Penosamente, o epistológrafo procura reconstruir as caras, as vozes que ele já quase
esqueceu. Lembra-se para não ficar esquecido e não esquecer, é seu grande esforço.
Atrás da família surgem recordações de sua própria infância na Sardenha, inspiradas
pelo profundo amor cristão desse materialista aos pobres da sua terra. O estilo
rigorosamente sóbrio das Lettere dal cárcere não dissimula a emoção de quem as
escreve. Pela emotividade procura Gramsci superar o intelectualismo seco que ele
próprio censurara nos seus pares, nos intelectuais; e procura fortalecer-se para o
trabalho intelectual em circunstâncias monstruosamente difíceis.
“Eu sei”, diz Gramsci, “que bater com a cabeça contra o muro não destrói o muro, mas a
cabeça”. Não desespera. Mas escreve. Escreve furiosamente, cadernos, cadernos e mais
cadernos, que foram, depois de 1945, coligidos e ordenados pelos seus testamenteiros e
publicados pela Editora Einaudi: O materialismo histórico e a filosofia de Benedetto
Croce ; o escrito sobre Maquiavel; Os intelectuais e a organização da cultura ; Literatura
e vida nacional ; um comentário sobre o Canto X do Inferno de Dante; um estudo sobre
Pirandello; e a versão definitiva da Questione meridionale . É um output admirável.

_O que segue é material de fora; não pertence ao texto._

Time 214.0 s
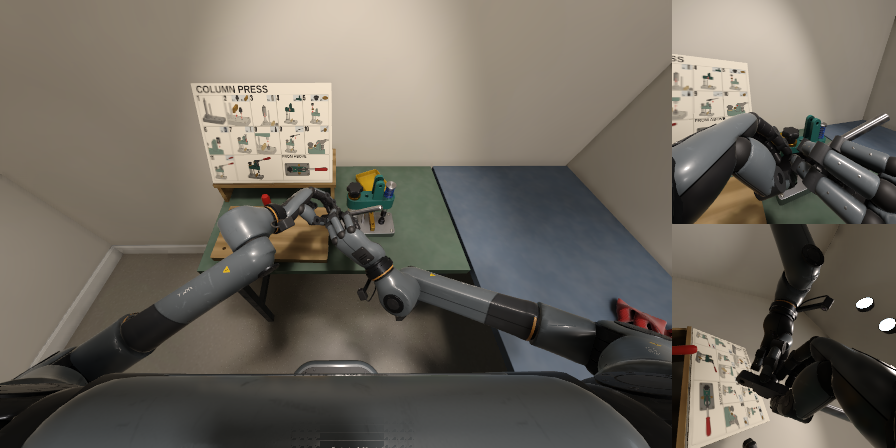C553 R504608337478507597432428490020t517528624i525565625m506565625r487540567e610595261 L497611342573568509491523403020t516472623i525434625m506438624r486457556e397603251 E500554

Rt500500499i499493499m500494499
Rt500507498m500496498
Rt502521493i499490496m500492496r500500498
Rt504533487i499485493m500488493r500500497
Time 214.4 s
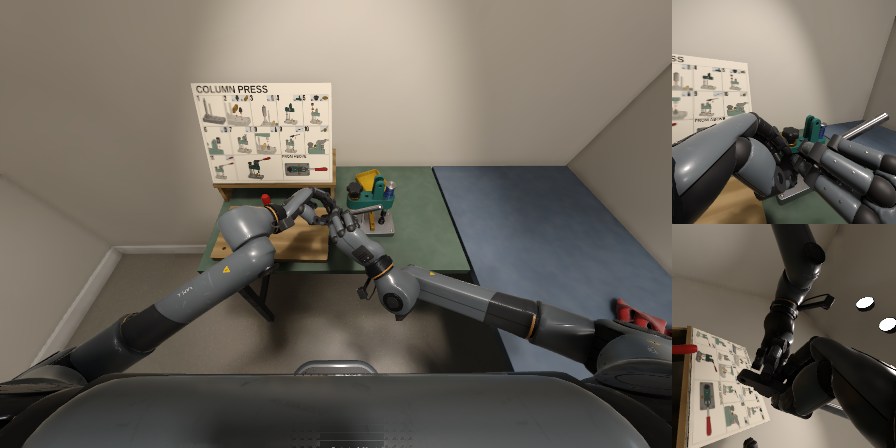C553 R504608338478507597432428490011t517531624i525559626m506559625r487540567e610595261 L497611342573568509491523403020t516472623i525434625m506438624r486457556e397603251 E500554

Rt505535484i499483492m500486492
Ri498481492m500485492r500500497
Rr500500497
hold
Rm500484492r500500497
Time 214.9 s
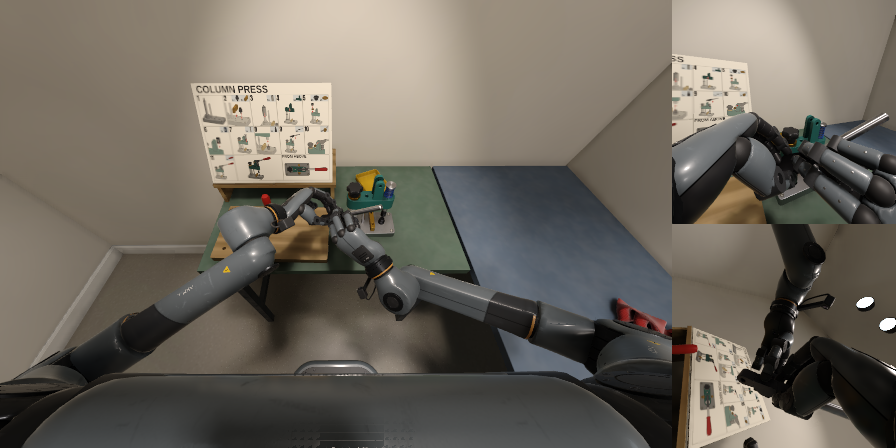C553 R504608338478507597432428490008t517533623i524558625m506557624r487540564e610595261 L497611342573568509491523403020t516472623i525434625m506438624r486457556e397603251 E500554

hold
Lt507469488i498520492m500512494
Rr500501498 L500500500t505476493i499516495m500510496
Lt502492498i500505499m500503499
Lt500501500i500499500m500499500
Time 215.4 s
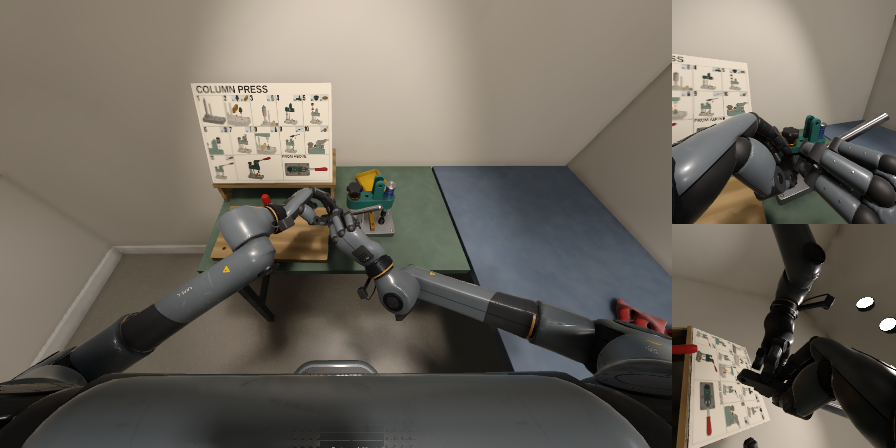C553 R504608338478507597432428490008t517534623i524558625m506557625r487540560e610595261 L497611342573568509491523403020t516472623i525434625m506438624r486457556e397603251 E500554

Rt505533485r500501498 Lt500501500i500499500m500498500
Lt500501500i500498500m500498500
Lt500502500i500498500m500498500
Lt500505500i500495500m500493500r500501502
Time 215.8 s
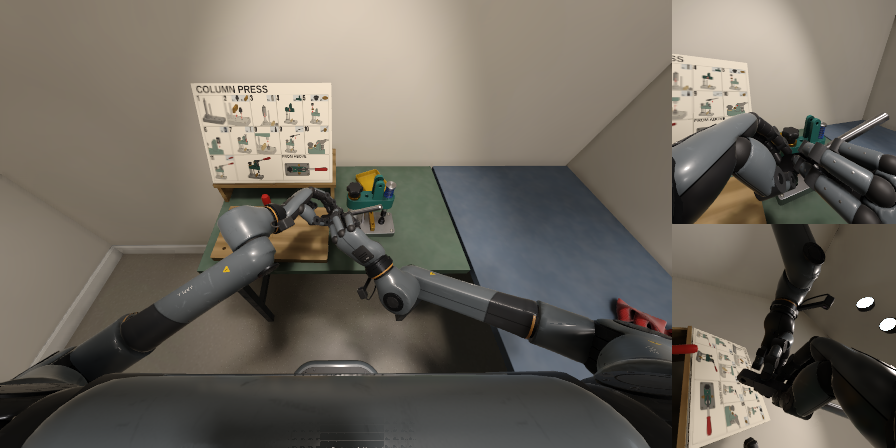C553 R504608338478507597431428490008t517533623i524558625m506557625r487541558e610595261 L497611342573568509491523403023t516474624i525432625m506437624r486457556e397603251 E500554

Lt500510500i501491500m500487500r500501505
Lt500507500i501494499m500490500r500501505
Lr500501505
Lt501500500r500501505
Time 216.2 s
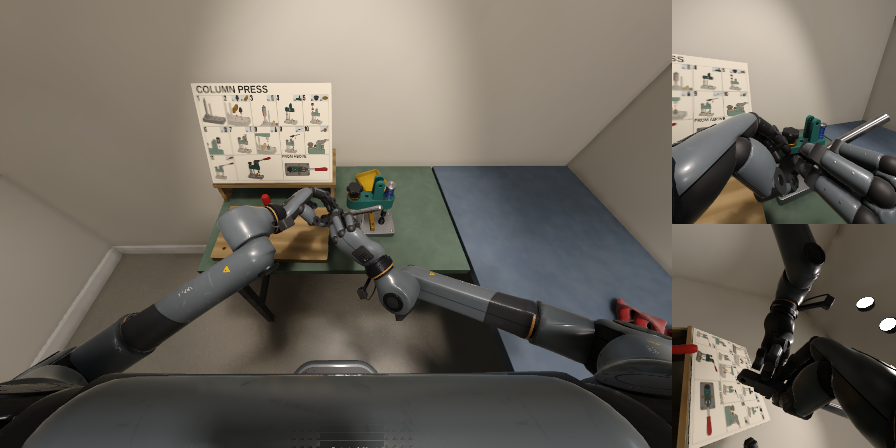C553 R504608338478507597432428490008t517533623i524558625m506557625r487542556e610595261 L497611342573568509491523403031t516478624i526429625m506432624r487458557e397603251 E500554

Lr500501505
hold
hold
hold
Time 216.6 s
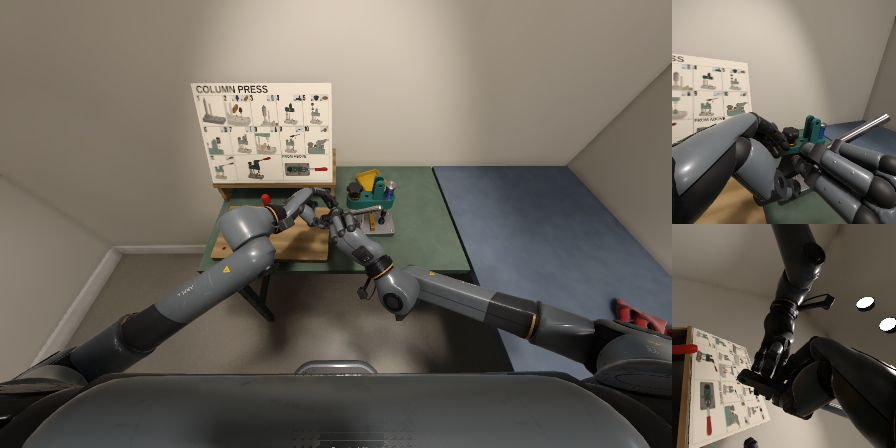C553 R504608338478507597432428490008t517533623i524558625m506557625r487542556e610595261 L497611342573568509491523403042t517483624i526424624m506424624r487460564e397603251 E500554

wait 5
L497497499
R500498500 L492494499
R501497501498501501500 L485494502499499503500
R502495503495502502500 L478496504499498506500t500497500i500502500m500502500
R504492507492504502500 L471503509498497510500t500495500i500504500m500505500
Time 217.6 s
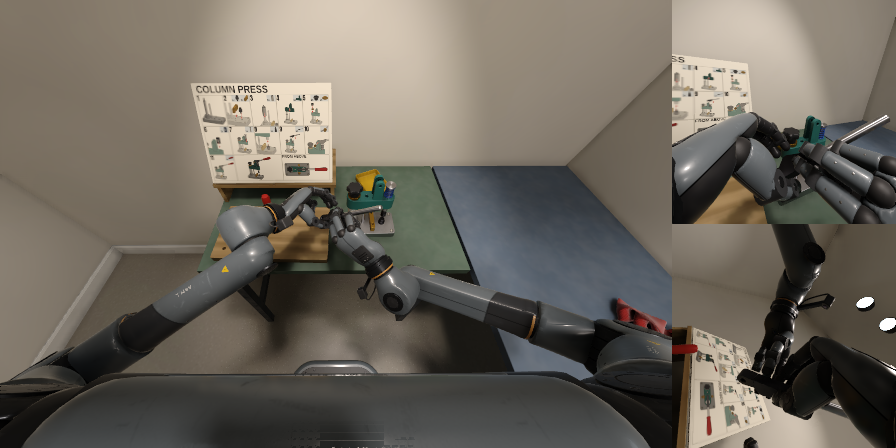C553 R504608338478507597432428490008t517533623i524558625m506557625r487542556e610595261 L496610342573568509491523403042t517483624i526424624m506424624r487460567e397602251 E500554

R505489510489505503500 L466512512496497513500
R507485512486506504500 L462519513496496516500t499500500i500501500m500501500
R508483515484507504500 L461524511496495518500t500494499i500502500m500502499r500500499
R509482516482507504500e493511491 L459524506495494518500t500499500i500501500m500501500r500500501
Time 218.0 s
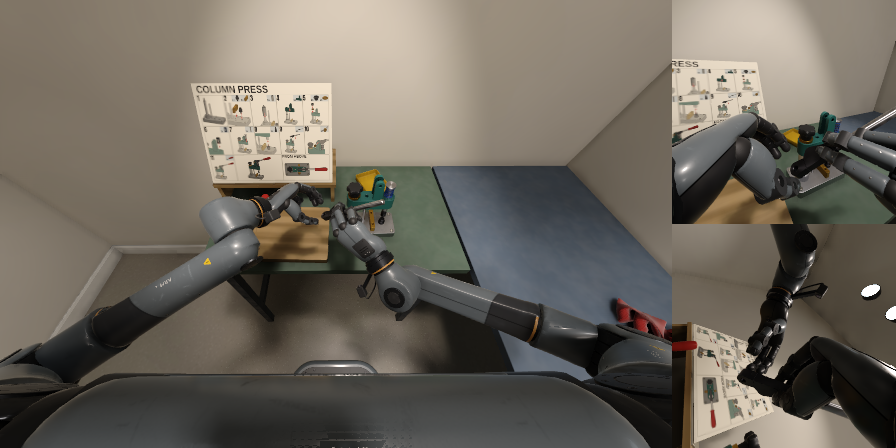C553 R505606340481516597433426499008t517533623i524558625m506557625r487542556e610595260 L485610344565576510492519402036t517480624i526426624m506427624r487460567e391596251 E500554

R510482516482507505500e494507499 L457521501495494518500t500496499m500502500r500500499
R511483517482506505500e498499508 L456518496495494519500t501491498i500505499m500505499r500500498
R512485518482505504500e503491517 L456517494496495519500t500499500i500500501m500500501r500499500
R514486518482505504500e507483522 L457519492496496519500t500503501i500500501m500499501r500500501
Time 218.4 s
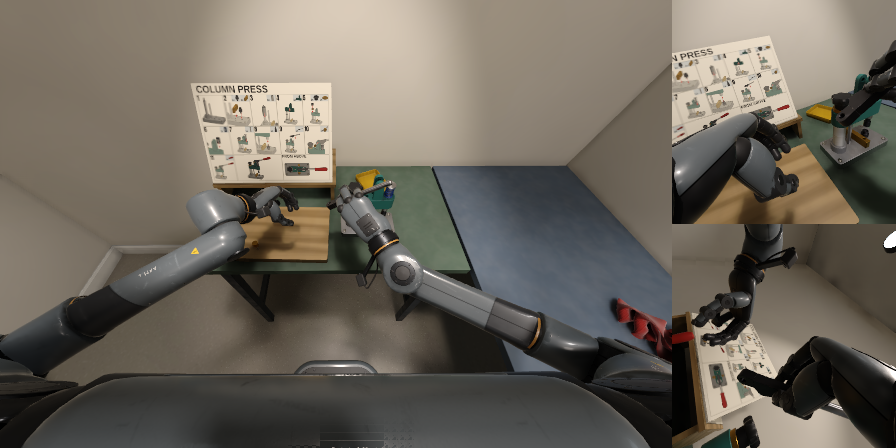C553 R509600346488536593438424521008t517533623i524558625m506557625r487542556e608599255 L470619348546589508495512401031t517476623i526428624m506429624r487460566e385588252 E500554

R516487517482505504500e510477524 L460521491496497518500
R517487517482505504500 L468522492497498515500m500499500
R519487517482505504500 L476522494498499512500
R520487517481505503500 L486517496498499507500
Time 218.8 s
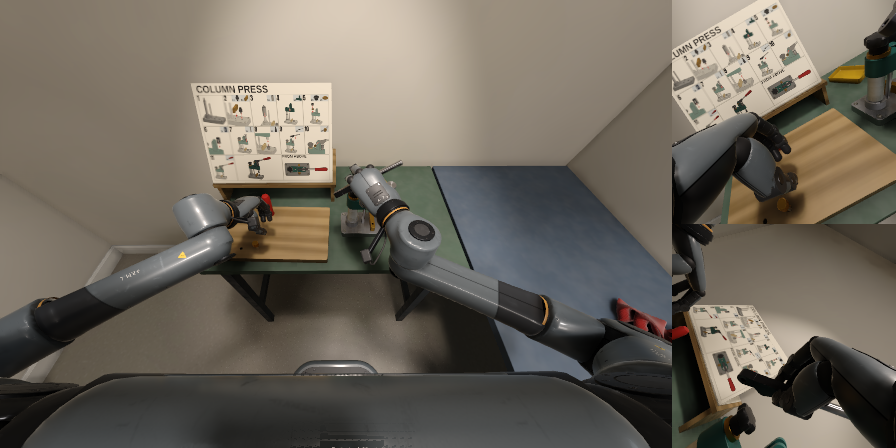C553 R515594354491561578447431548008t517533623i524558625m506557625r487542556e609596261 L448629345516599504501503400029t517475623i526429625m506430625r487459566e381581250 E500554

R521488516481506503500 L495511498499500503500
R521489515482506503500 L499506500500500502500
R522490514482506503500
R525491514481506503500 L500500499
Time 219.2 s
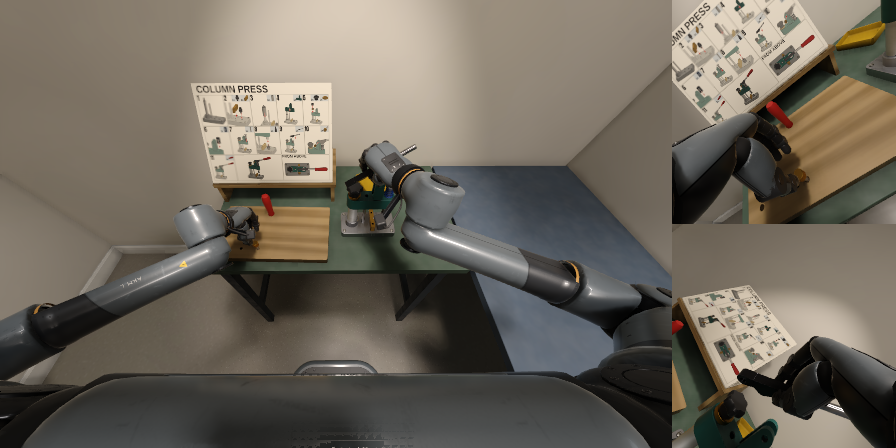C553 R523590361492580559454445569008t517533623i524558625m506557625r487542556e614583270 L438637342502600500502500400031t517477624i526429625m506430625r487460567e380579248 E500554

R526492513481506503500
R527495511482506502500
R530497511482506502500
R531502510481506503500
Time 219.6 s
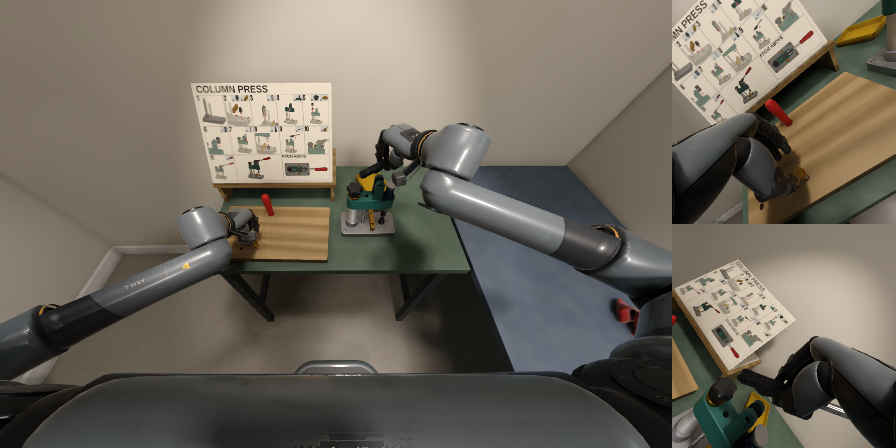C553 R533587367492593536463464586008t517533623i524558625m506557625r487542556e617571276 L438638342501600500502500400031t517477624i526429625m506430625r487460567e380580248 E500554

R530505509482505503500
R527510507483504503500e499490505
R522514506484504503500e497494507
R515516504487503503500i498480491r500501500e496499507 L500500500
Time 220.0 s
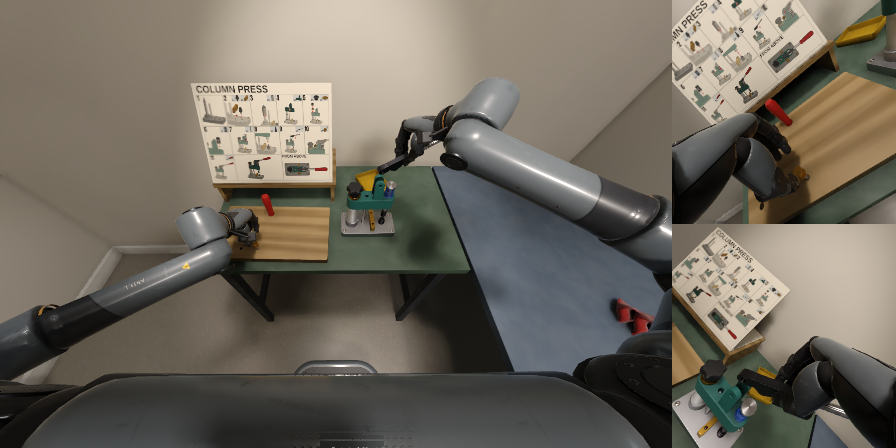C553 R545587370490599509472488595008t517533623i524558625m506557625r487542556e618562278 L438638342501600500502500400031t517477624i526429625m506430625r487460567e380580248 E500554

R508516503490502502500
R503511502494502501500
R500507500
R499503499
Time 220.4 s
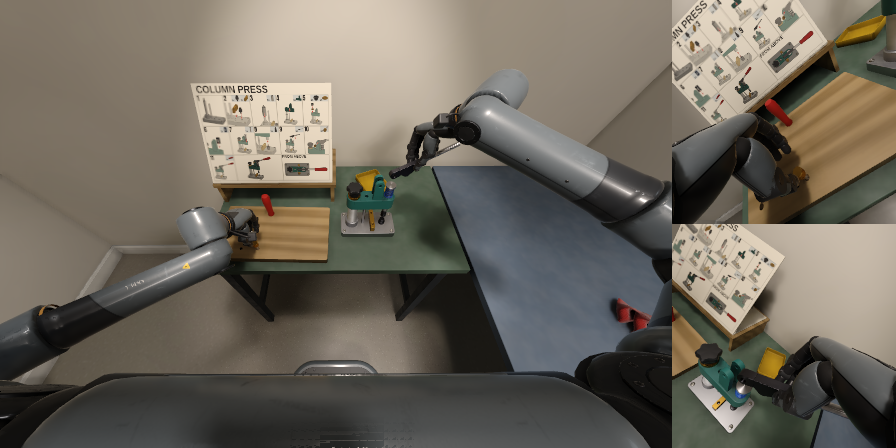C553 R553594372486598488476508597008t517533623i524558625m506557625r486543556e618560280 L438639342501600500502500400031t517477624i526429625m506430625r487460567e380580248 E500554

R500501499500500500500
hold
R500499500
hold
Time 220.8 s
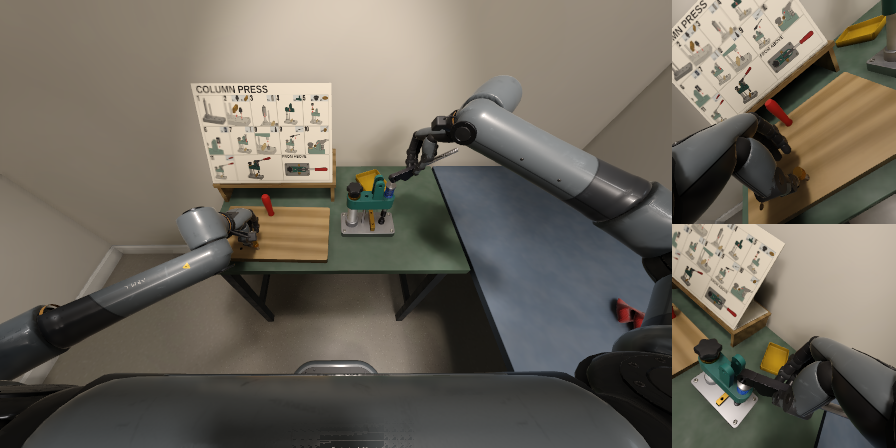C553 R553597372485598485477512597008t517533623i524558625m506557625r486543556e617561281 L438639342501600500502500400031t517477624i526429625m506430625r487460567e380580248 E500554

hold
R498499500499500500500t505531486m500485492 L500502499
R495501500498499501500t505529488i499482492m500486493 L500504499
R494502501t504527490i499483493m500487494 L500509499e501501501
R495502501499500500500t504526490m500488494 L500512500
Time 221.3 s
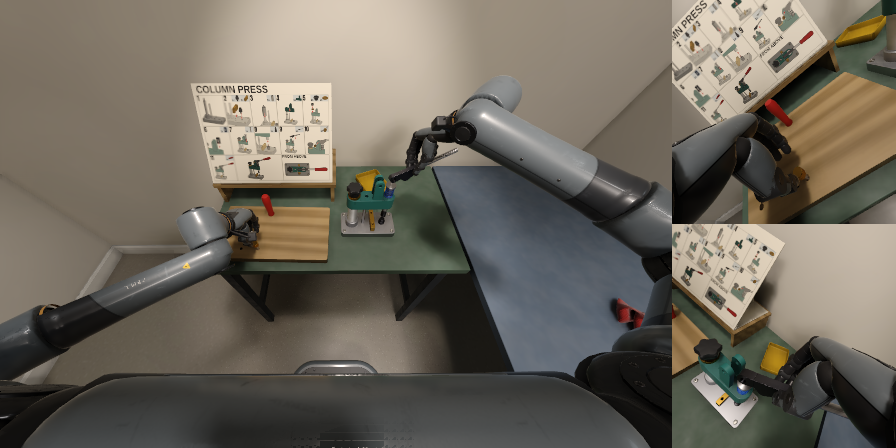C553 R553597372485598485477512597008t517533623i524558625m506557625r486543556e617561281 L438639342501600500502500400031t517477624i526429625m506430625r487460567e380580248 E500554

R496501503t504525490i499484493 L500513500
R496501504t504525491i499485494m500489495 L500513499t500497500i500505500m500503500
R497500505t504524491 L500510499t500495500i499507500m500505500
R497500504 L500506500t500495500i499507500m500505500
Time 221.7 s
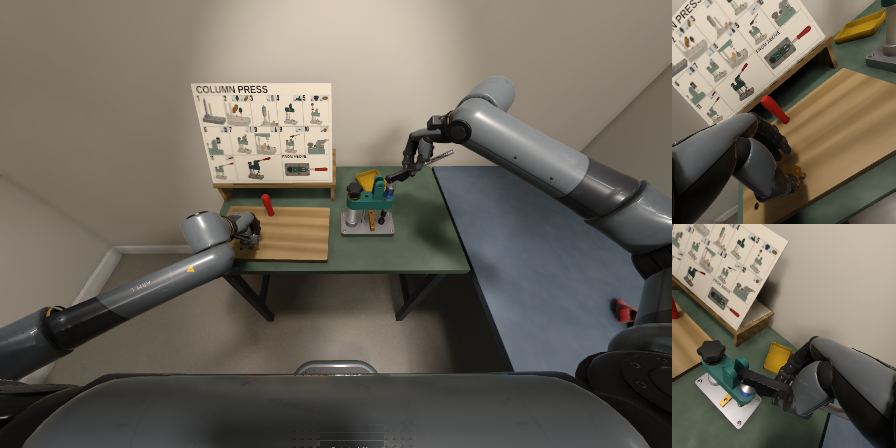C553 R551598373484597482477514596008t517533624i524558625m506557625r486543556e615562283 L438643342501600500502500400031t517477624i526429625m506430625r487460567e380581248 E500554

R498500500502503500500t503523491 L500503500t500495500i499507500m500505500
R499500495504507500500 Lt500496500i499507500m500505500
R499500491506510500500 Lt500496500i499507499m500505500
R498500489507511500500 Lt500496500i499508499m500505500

Escrevendo e escrevendo, o mortalmente doente sempre repete em suas cartas: “Sto
bene, sto bene”. “Sinto-me muito bem”, porque o tirano não conseguiu realizar a
promessa do promotor, de “inutilizar por 20 anos esse cérebro”. A morte prematura foi a
coroa do martírio. Mas a cova debaixo da campa fascista ficou vazia. O espírito
ressurgiu.
“O espírito está disposto, mas a carne é fraca”, diz São Paulo. Vida, martírio e morte de
Antonio Gramsci desmentem vigorosamente esta frase, mas confirmam outras palavras
do apóstolo: “A fé, o amor e a esperança, esses três ficam, mas o amor é o maior entre
eles”. Grande foi, realmente, o amor de Antonio Gramsci a seu povo sofredor e
maltratado. Maior foi, porém, em seu caso, a fé que consegue transferir montanhas e
que para Gramsci abriu, espiritualmente, os muros da prisão. Mas a maior das virtudes
suas foi a Esperança. Pensamos: em 1926, quando Gramsci escreveu La questione
meridionale , o preso já não podia publicá-la; em 1930, quando em Paris se publicou o
escrito, só poucos o leram; e em 1937, quando Gramsci morreu, seu pensamento parecia
enterrado com ele na terra italiana, dominada talvez para sempre pela tirania fascista,
baseada em exército, polícia, hordas inumeráveis de milicianos armados, justiça
especial, dinheiro da grande burguesia, apoio do latifúndio, ajuda de potências
estrangeiras e apatia do povo exausto. Mas só poucos anos depois caiu como um castelo
de cartas todo esse edifício da tirania e o sintoma externo dessa queda foi, em 1945, a
segunda publicação da Questione meridionale numa revista editada na Via delle
Botteghe Oscure, em pleno coração da Roma libertada.
Mesmo no escuro da prisão que parece perpétua e é efêmera, a esperança não morre e “é
a maior das três”. Eis a vida de Antonio Gramsci.